それまでのやり方や常識が通用しない環境に置かれると、自分の等身大の実力がわかるし、必要な能力も見えてきます。「仕事に行き詰まったら思い切って海外にひとりで1、2年行ってきたら?」。以前はそういうアドバイスをいっさい信じていなかったんですけど、いまは相談されたら私も同じことを言うと思います。

フリーになって、私はNHKという組織にどれだけ守られていたかということが痛いほどわかりました。それまでも自分の番組は自分が背負っているんだという覚悟でやってはいましたが、いまはその10倍以上の責任と覚悟が自分の背中に乗っているといっても過言ではありません。

また、NHKと民放では演出の仕方や視聴者の受け取り方などに「違いがある」ということは覚悟していましたが、その違いは想像以上でした。私の感覚で言えば、剣道とフェンシングくらい離れています。NHK時代のスキルでなんとかなるだろうという甘い考えはすぐに吹き飛び、日本テレビ系の「news zero」は文字どおりゼロからのスタートになりました。

番組を持たせてもらって1年。溺れないように必死に手足をバタバタ動かしていただけですが、それでも振り返ると、仕事面だけでなく人間的に相当成長できた気がします。

たとえば、「うまくいかないのは会社のせい」といった自分の中の甘えはなくなりました。また、相手が自分に何かしてくれることを期待しないままに「つながる」ということが、うまくできるようになったのも最近のことです。

つながりや絆を維持するのは、それほど簡単なことではありません。夫婦だから、友人だからこれくらいのことをしてくれるのは当然だろうと思っていると、それが返ってこなければマイナスの感情に襲われます。逆に、相手の期待に応えられなければ自己嫌悪に陥ります。だったら最初から多くを期待しなければいいのです。

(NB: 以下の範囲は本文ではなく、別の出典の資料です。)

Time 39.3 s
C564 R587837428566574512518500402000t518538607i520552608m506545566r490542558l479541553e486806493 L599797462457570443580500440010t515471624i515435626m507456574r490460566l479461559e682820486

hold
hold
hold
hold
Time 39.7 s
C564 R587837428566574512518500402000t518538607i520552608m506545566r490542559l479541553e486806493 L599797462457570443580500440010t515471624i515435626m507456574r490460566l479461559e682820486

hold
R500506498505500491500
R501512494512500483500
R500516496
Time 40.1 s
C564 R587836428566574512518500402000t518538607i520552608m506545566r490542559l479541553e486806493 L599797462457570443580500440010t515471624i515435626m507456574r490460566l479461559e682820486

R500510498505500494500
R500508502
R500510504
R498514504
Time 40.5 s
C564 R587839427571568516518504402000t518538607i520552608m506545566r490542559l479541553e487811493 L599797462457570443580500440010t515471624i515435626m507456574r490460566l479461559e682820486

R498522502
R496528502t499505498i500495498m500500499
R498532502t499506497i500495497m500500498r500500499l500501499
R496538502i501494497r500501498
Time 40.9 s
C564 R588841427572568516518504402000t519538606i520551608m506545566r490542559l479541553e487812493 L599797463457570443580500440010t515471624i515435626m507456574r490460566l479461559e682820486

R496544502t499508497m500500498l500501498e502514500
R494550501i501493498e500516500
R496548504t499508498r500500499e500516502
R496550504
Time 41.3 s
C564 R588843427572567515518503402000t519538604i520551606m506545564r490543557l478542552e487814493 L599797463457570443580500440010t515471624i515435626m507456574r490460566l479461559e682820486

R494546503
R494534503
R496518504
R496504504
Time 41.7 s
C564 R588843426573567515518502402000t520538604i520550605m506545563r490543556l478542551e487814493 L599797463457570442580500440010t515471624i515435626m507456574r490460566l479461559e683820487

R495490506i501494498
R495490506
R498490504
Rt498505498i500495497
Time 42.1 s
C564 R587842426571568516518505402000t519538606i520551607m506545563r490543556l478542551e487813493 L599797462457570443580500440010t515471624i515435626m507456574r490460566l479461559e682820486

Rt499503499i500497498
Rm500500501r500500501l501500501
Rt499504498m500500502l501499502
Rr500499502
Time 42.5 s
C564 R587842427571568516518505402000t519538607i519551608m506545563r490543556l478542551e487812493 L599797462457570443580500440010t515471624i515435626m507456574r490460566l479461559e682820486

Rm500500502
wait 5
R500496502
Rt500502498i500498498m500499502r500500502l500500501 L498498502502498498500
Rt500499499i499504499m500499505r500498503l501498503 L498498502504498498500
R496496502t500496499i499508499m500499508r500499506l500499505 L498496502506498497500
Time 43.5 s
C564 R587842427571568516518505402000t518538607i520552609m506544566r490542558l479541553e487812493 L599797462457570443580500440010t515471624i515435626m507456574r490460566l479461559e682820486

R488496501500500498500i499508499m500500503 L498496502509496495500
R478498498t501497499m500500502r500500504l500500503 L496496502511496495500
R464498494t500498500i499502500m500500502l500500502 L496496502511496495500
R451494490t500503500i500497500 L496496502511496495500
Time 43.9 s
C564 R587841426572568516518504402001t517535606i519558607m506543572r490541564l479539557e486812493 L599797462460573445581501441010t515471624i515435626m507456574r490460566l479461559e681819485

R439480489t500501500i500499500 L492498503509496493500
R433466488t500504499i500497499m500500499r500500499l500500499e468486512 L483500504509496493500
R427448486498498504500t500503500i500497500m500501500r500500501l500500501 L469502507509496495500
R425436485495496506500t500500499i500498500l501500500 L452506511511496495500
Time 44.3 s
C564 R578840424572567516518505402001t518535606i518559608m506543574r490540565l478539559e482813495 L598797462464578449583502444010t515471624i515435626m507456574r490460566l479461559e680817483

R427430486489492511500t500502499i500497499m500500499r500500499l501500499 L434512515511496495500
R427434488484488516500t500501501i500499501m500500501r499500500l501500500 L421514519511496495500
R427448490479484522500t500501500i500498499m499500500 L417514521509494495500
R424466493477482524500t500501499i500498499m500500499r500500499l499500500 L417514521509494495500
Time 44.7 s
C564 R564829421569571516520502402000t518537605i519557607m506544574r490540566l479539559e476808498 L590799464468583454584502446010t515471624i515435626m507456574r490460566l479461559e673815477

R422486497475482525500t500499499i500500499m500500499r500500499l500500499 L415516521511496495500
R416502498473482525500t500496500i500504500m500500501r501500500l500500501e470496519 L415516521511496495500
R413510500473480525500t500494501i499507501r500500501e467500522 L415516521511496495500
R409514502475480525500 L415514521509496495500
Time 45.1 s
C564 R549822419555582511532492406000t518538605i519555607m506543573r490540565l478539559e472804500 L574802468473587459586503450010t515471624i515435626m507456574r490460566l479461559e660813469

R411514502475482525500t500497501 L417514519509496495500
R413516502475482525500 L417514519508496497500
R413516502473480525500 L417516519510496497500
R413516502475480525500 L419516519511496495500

一人一人が自立した強い「個」となり、決してもたれ合うのではなく、緩やかにつながり合いながら、必要なら互いに救いの手を差し伸べる。仕事でもプライベートでも同じです。少し上から目線で恐縮ですけれど、私たちの世代はそういう「孤独」に慣れ、精神的に自立していく時期を迎えているのではないかと思います。そしてその先に、本当の意味での「居心地のよさ」が待っているような気がします。